Tutto molto chiaro. Vi ringrazio delle risposte. M'è affiorato in mente, però, un altro dubbio, che vi espongo qui sotto, affine a quello di PersOnLine.
Infarinato ha scritto:Non è tanto la «convinzione», mi pare, quanto la fattualità a rendere possibile, se non preferibile, l’indicativo: ecco perché, in dipendenza da credere, questo modo sembra comparire di preferenza nei tempi passati.

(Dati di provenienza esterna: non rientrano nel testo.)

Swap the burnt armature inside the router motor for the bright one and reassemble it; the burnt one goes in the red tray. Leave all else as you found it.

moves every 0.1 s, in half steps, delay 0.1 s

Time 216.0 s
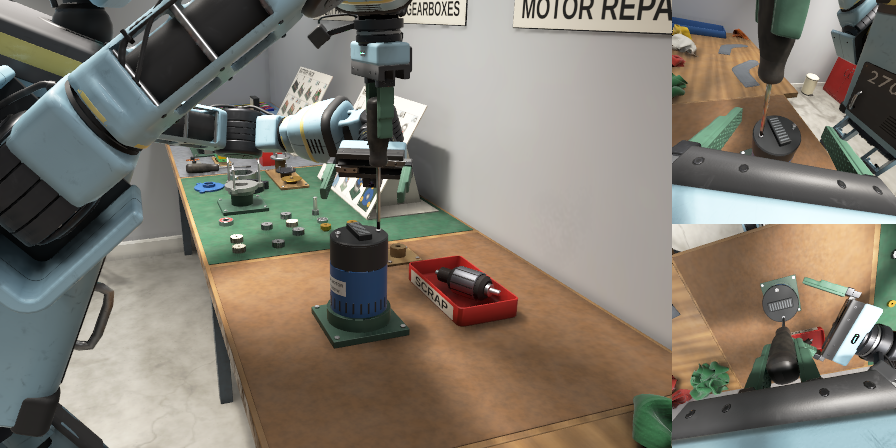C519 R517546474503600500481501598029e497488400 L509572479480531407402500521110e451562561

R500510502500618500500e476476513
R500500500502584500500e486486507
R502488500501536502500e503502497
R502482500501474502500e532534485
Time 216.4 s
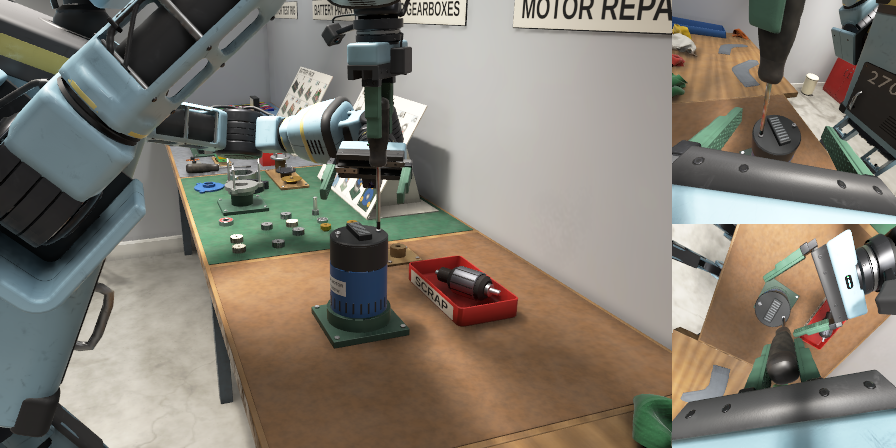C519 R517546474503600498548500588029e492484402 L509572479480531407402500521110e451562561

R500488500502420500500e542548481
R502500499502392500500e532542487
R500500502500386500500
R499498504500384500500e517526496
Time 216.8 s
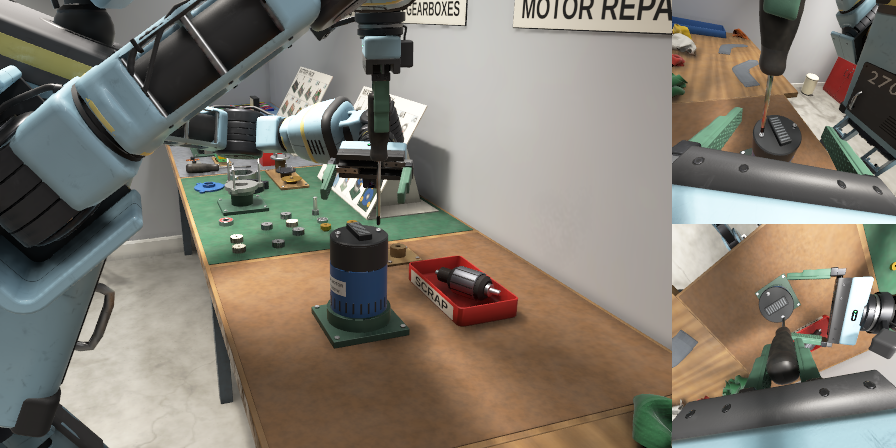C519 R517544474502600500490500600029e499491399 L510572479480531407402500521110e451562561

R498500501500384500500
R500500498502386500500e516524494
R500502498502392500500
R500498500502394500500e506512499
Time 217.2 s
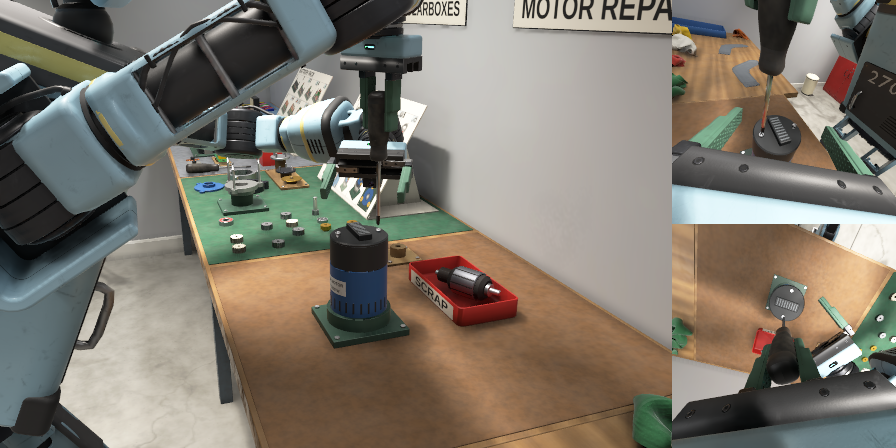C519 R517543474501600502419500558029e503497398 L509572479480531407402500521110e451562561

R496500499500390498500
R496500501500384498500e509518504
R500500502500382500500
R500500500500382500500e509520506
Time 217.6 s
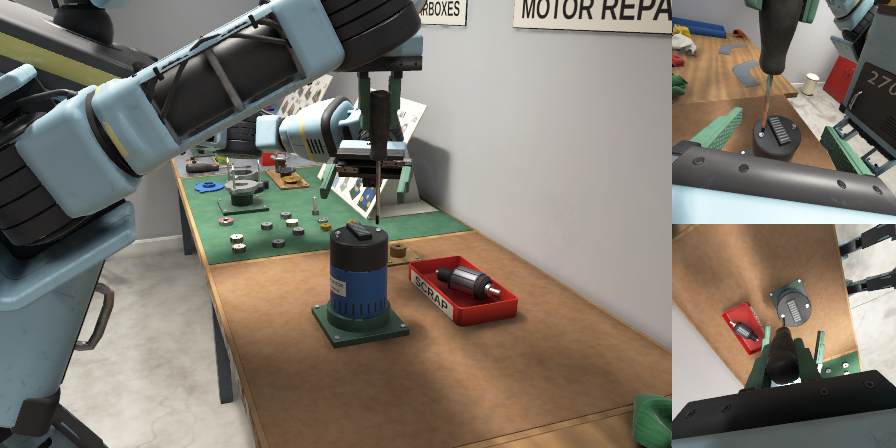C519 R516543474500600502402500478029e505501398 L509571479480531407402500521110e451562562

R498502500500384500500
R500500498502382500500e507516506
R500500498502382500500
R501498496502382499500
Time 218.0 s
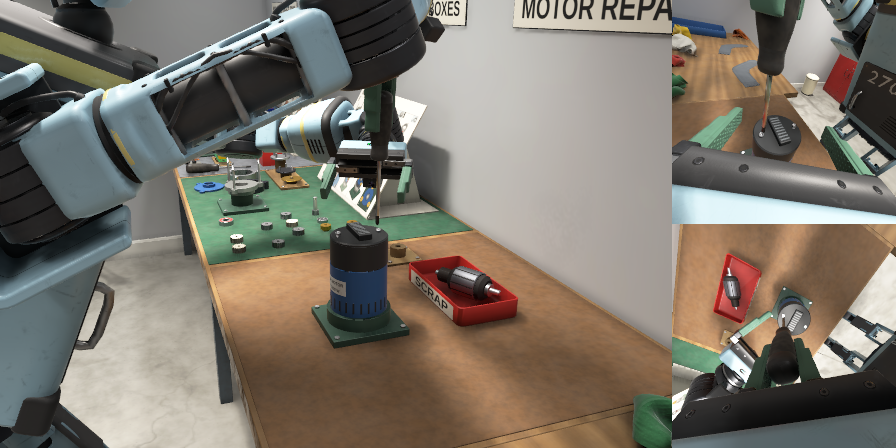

Mi chiedo se ci sia un modo per stabilire oggettivamente la fattualità di un enunciato. Un criterio è quello da lei suggerito: laddove nella subordinata retta da
credere ci sia un tempo passato, che denota un'azione, un evento o uno stato conchiuso, non piú in fieri (perciò piú «fattuale»), potrebbe essere impiegato il modo indicativo (a patto che
credere esprima una convinzione piú che una valutazione personale, mi sembra di capire).
Se invece siamo di fronte a un tempo presente, pare aprirsi uno spazio di maggiore arbitrarietà, in cui il parlante può giustificare
a posteriori il suo uso dell'indicativo. Ricordo, ad esempio, che in una pubblicità di qualche anno fa la voce fuori campo diceva: «noi di Vattelapesca crediamo che i cani
sono belli fuori quando sono belli anche dentro». Gli autori dell'annuncio si giustificarono del presunto errore dicendo che la ditta Vattelapesca aveva la ferma convinzione che il corretto funzionamento degli organi interni dell'animale si nota anche all'aspetto.
La scelta dell'indicativo sarebbe dunque stata ponderata dai pubblicitari e non potrebbe essere criticata, giacché il confine fra convinzione (soggettiva) e opinione è sottile e sfugge all'analisi dell'interlocutore. Insomma, non si potrebbe mai criticare l'uso dell'indicativo al posto del congiuntivo in dipendenza da
credere, perché potrebbe intervenire l'interpretazione ad hoc del parlante; e questo anche al passato (es. «credo che
sia stata una bella partita» / «credo che
è stata una bella partita»). Al contrario, l'uso improprio del congiuntivo potrebbe essere additato con relativa facilità, come nel caso d'una professione di fede.